Speaker of the National Assembly of Malawi
- In office June 1994 – June 1999
- Preceded by: Brian Mtawali
- Succeeded by: Sam Mpasu
- In office June 2004 – June 2005
- Preceded by: Davis Katsonga
- Succeeded by: Louis Chimango

Personal details
- Born: 1 January 1936 Nthalire, Chitipa District, Nyasaland
- Died: 27 June 2005 (aged 69) Johannesburg, South Africa
- Party: MCP (1970s) AFORD (1994–1999) UDF (from 1999)

= Rodwell Munyenyembe =

Malawian politician

Rodwell Thomas Changara Munyenyembe (1 January 1936 – 27 June 2005) was a Malawian politician who served twice as Speaker of the National Assembly, from 1994 to 1999 and again from 2004 until his death. He also twice served as a cabinet minister, in the governments of Hastings Banda and Bakili Muluzi. He worked as a teacher prior to entering politics.

==Early life==
Munyenyembe was born in Nthalire, a village in the Chitipa District of the Northern Region. He studied at a teachers' college in Domasi, and received his qualification in 1960, subsequently working as a primary school teacher. Munyenyembe later undertook further training in England in order to become a teacher of the deaf, receiving a certificate in deaf education from Manchester Metropolitan University in 1966 and a certificate in audiometry from the University of London in 1967.

==Politics==
Munyenyembe was elected to the National Assembly in 1971, representing the Malawi Congress Party (MCP). He entered cabinet just a few years later, becoming Minister for Information and Broadcasting in the government of Hastings Banda. In August 1973, his previous title was abolished and he was instead made Minister for Community Development and Social Welfare. In February 1974, Munyenyembe also replaced John Msonthi as Minister for Education, taking charge of two ministries for a few weeks until his earlier portfolio was transferred to Dominic Kainja Nthara. Within his party, he became a member of the MCP's national executive committee in May 1974, and was also made deputy chairman of the party for the Northern Region. However, he had a falling out with Hastings Banda a few years later, and in July 1977 was removed both from cabinet and from the MCP committee. Once his first stint in politics was over, Munyenyembe moved to Rumphi and took up tobacco farming. He eventually became chairman of the Tobacco Association of Malawi.

At the 1994 general election, Munyenyembe re-entered the National Assembly as a candidate of the Alliance for Democracy (AFORD), standing in the Chitipa South constituency. The election resulted in a hung parliament, with the United Democratic Front (UDF) winning the majority of seats and AFORD holding the balance of power. In negotiations to form a new government, it was agreed that Munyenyembe would take on the speakership. He held the position until his defeat at the 1999 election, where he stood as a UDF-backed independent. Despite losing his seat in the National Assembly, Munyenyembe remained involved in politics, with President Bakili Muluzi appointed him to the position of Minister of State for Presidential Affairs.
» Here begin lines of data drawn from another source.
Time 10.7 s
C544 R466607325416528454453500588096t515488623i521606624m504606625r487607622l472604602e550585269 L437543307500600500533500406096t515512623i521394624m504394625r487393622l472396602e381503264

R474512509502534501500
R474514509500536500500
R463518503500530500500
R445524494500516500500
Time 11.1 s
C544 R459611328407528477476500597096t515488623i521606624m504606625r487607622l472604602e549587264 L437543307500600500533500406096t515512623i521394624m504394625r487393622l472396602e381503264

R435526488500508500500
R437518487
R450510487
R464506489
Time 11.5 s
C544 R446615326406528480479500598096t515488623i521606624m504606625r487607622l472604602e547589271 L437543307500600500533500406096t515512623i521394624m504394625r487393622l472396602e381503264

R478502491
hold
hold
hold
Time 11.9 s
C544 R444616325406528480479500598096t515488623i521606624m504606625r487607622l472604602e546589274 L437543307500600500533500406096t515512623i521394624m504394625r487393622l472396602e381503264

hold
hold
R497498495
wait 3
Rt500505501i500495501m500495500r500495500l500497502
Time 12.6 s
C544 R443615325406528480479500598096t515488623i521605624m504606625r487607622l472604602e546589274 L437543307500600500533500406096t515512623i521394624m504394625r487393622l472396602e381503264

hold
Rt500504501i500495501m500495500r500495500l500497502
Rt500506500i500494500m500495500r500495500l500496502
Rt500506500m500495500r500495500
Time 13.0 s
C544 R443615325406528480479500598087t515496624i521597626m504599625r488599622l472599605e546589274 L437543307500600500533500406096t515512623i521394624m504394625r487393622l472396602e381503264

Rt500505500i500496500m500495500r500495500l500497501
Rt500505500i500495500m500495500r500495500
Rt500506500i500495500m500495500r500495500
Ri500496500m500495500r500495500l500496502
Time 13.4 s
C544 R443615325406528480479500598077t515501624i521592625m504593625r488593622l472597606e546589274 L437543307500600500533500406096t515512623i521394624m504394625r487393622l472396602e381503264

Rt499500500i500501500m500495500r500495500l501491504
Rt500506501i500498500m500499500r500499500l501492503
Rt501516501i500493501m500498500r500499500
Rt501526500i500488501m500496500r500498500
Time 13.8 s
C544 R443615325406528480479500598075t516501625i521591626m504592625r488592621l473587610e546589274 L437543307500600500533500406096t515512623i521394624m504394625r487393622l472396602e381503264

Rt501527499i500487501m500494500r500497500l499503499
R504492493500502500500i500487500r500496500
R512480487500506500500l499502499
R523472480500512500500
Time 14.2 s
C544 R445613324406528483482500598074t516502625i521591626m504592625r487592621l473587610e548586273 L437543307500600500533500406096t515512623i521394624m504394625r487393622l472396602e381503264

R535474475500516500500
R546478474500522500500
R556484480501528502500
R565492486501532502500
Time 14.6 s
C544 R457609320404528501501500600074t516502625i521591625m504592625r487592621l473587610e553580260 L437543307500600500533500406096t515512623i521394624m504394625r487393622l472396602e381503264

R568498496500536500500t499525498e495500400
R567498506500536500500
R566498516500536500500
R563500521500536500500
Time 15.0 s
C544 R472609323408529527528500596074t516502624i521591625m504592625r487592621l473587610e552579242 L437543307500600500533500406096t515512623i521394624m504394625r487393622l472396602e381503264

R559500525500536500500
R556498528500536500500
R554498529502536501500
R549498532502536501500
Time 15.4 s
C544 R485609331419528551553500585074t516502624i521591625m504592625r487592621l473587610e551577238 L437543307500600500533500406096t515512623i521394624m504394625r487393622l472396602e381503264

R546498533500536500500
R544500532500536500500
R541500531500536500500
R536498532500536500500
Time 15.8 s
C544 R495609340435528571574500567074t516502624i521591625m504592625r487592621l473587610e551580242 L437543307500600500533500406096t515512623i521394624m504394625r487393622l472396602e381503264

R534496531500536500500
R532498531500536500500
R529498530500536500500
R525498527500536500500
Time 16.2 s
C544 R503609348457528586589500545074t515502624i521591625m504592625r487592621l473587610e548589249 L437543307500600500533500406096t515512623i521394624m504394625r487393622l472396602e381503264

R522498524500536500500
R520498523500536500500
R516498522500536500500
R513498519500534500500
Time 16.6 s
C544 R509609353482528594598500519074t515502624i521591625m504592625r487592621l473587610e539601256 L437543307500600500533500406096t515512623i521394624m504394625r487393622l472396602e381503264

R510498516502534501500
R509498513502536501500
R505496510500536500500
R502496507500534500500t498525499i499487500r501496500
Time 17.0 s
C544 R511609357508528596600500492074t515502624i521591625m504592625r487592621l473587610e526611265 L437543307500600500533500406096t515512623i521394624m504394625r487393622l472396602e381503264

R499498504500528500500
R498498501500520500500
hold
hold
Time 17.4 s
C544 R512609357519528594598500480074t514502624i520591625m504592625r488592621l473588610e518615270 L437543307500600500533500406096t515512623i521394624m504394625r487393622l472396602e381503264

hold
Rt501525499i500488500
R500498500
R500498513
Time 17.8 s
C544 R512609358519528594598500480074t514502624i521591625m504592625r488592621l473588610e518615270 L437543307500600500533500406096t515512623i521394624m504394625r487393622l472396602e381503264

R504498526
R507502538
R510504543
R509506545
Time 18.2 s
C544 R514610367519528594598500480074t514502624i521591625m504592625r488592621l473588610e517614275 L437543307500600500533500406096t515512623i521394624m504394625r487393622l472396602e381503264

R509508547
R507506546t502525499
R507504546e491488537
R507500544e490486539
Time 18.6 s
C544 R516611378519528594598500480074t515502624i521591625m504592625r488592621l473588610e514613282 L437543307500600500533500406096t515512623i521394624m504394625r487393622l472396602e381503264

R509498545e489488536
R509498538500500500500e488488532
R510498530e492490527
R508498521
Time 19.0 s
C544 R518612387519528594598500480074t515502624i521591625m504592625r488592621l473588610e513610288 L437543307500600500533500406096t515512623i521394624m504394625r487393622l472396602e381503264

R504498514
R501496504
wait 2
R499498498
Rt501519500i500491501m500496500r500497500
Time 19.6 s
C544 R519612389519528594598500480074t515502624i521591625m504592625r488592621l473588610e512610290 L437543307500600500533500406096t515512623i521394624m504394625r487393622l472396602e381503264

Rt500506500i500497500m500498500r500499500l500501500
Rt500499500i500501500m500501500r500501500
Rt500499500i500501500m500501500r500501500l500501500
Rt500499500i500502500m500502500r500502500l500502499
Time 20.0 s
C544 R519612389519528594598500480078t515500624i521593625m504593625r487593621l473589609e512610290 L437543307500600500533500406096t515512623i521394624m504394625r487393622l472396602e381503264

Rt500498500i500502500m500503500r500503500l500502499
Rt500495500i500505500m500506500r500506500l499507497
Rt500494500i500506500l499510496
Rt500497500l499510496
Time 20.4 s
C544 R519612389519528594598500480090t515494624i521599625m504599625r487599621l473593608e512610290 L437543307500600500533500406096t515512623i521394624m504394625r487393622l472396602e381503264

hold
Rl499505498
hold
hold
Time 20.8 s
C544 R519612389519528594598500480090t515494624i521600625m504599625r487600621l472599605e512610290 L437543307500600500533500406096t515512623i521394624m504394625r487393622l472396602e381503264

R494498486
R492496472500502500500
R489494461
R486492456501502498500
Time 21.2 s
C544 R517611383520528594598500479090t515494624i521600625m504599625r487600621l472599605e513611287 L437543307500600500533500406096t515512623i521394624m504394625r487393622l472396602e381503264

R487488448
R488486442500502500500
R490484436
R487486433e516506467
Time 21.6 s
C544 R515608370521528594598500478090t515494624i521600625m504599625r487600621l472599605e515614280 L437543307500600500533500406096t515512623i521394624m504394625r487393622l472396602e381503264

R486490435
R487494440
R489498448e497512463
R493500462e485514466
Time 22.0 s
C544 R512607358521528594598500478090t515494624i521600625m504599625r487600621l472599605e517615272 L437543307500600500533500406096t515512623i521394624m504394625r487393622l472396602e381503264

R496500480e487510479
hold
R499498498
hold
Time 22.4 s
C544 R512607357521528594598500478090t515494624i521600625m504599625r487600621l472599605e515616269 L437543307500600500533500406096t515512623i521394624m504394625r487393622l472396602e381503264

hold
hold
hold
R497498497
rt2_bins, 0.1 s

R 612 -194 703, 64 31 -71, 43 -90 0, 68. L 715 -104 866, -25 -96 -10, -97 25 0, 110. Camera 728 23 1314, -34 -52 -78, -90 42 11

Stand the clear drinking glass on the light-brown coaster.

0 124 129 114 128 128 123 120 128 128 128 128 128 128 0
He was made Minister for Defence a few months later. At the 2004 general election, at which Muluzi left office, Munyenyembe was re-elected to parliament, standing for the UDF in Chitipa North. He was subsequently also re-elected to the speakership.

==Death==
In June 2005, Munyenyembe had a severe stroke in the speaker's chair while officiating on a motion to impeach President Bingu wa Mutharika. He was carried out of the chamber unconscious, and subsequently flown to South Africa to receive medical treatment. He died at Milpark Hospital, Johannesburg, a few days later, from a heart attack.